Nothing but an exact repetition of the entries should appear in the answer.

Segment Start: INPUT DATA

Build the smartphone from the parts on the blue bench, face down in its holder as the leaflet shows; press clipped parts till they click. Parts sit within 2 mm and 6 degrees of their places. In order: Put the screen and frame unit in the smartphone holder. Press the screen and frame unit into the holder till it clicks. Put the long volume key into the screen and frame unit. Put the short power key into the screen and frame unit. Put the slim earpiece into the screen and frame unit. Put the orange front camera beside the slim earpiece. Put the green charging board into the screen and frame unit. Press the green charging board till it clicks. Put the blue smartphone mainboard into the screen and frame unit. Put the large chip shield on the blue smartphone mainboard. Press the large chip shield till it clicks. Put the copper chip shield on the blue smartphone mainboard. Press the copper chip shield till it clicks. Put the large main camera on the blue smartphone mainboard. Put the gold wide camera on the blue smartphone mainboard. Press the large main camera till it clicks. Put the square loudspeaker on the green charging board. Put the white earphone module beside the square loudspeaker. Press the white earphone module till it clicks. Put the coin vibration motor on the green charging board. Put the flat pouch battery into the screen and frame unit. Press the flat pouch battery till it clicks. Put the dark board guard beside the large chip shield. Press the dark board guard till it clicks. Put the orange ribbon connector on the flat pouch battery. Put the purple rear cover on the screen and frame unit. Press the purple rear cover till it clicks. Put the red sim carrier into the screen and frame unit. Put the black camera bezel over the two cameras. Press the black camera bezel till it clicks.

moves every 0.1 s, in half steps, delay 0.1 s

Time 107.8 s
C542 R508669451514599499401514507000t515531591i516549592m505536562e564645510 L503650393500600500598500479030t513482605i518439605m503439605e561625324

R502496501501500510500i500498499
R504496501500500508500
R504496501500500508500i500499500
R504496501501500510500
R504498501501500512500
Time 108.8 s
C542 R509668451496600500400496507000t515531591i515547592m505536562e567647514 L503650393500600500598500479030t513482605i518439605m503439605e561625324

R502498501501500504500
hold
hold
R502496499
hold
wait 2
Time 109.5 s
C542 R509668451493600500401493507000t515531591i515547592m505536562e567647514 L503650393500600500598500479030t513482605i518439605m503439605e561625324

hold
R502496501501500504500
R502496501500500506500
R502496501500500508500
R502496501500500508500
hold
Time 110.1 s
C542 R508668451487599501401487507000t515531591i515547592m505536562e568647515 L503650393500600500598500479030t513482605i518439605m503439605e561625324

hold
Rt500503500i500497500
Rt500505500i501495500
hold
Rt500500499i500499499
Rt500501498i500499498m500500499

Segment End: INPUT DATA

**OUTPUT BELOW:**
Build the smartphone from the parts on the blue bench, face down in its holder as the leaflet shows; press clipped parts till they click. Parts sit within 2 mm and 6 degrees of their places. In order: Put the screen and frame unit in the smartphone holder. Press the screen and frame unit into the holder till it clicks. Put the long volume key into the screen and frame unit. Put the short power key into the screen and frame unit. Put the slim earpiece into the screen and frame unit. Put the orange front camera beside the slim earpiece. Put the green charging board into the screen and frame unit. Press the green charging board till it clicks. Put the blue smartphone mainboard into the screen and frame unit. Put the large chip shield on the blue smartphone mainboard. Press the large chip shield till it clicks. Put the copper chip shield on the blue smartphone mainboard. Press the copper chip shield till it clicks. Put the large main camera on the blue smartphone mainboard. Put the gold wide camera on the blue smartphone mainboard. Press the large main camera till it clicks. Put the square loudspeaker on the green charging board. Put the white earphone module beside the square loudspeaker. Press the white earphone module till it clicks. Put the coin vibration motor on the green charging board. Put the flat pouch battery into the screen and frame unit. Press the flat pouch battery till it clicks. Put the dark board guard beside the large chip shield. Press the dark board guard till it clicks. Put the orange ribbon connector on the flat pouch battery. Put the purple rear cover on the screen and frame unit. Press the purple rear cover till it clicks. Put the red sim carrier into the screen and frame unit. Put the black camera bezel over the two cameras. Press the black camera bezel till it clicks.

moves every 0.1 s, in half steps, delay 0.1 s

Time 107.8 s
C542 R508669451514599499401514507000t515531591i516549592m505536562e564645510 L503650393500600500598500479030t513482605i518439605m503439605e561625324

R502496501501500510500i500498499
R504496501500500508500
R504496501500500508500i500499500
R504496501501500510500
R504498501501500512500
Time 108.8 s
C542 R509668451496600500400496507000t515531591i515547592m505536562e567647514 L503650393500600500598500479030t513482605i518439605m503439605e561625324

R502498501501500504500
hold
hold
R502496499
hold
wait 2
Time 109.5 s
C542 R509668451493600500401493507000t515531591i515547592m505536562e567647514 L503650393500600500598500479030t513482605i518439605m503439605e561625324

hold
R502496501501500504500
R502496501500500506500
R502496501500500508500
R502496501500500508500
hold
Time 110.1 s
C542 R508668451487599501401487507000t515531591i515547592m505536562e568647515 L503650393500600500598500479030t513482605i518439605m503439605e561625324

hold
Rt500503500i500497500
Rt500505500i501495500
hold
Rt500500499i500499499
Rt500501498i500499498m500500499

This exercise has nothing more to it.